Potential Risks of Supplementation
Lysine at typical doses (500 mg for adult cats) is generally well tolerated and doesn’t cause obvious side effects in most cats. The bigger concern isn’t toxicity but the possibility that supplementation could worsen the very condition it’s meant to treat. Several clinical studies found higher infection rates and more severe symptoms in cats given lysine, possibly because high lysine intake disrupts normal amino acid balance in ways that affect immune function.
There’s also an opportunity cost. Cat owners spending money on lysine supplements may delay or skip more effective interventions, like reducing environmental stress, improving ventilation in multi-cat households, or working with a veterinarian on antiviral treatments that have stronger evidence behind them.
What’s Still Sold and Why
Despite the evidence, lysine supplements for cats remain enormously popular. They come in nearly every form imaginable: flavored chews, granules you sprinkle on food, oral gels and pastes, liquid drops, and crunchy treats.
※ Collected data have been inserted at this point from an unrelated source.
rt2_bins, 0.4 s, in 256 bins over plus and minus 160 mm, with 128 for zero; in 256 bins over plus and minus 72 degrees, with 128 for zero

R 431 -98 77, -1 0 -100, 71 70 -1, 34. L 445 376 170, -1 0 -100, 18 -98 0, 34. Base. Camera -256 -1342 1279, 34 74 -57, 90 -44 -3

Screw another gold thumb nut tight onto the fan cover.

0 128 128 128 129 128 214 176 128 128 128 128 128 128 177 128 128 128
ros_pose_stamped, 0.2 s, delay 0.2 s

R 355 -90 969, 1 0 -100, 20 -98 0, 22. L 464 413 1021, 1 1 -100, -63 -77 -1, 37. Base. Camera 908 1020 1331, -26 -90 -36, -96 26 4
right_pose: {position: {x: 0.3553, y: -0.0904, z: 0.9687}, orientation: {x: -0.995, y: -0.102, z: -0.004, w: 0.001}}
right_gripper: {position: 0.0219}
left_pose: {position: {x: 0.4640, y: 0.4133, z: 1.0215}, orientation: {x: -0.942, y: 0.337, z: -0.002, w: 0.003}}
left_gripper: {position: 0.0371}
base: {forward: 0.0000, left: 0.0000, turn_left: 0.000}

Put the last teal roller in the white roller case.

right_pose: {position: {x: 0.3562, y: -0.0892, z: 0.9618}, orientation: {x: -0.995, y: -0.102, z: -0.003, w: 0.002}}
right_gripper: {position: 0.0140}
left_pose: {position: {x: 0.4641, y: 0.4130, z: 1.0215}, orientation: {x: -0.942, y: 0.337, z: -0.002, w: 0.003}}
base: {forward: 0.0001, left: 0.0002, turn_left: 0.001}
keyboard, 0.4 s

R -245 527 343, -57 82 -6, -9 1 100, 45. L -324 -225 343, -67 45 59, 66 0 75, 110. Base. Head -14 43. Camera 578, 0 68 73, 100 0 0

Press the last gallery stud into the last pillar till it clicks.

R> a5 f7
Flavors range from salmon and chicken liver to tuna and roast chicken, all designed to make daily dosing easy. Common dosing recommendations on these products suggest around 250 mg for kittens and up to 500 mg once or twice daily for adult cats.
The persistence of these products reflects how slowly veterinary practice sometimes catches up with research. Many veterinarians still recommend lysine based on older studies or anecdotal experience, and pet owners who feel their cat improved on lysine may attribute the change to the supplement rather than to the natural waxing and waning of herpesvirus symptoms. FHV-1 flare-ups typically resolve on their own within one to three weeks, which means any supplement started at the beginning of an episode will appear to “work” simply because the cat was going to get better anyway.
Better Approaches to Feline Herpesvirus
Since herpesvirus flare-ups are often triggered by stress, the most effective prevention strategies focus on keeping your cat’s environment calm and stable. In multi-cat households, this means providing enough litter boxes, separate feeding stations, and vertical space so cats can avoid conflict. Minimizing changes in routine, like new pets, moves, or boarding, can also reduce the frequency of episodes.
For cats with frequent or severe flare-ups, prescription antiviral medications are available and have more clinical support than lysine. If your cat is dealing with recurring eye infections, ulcers on the cornea, or chronic nasal congestion, those are situations where veterinary treatment can make a meaningful difference. Keeping up with general health through good nutrition and regular checkups also supports immune function, which is the real gatekeeper for how often the virus reactivates.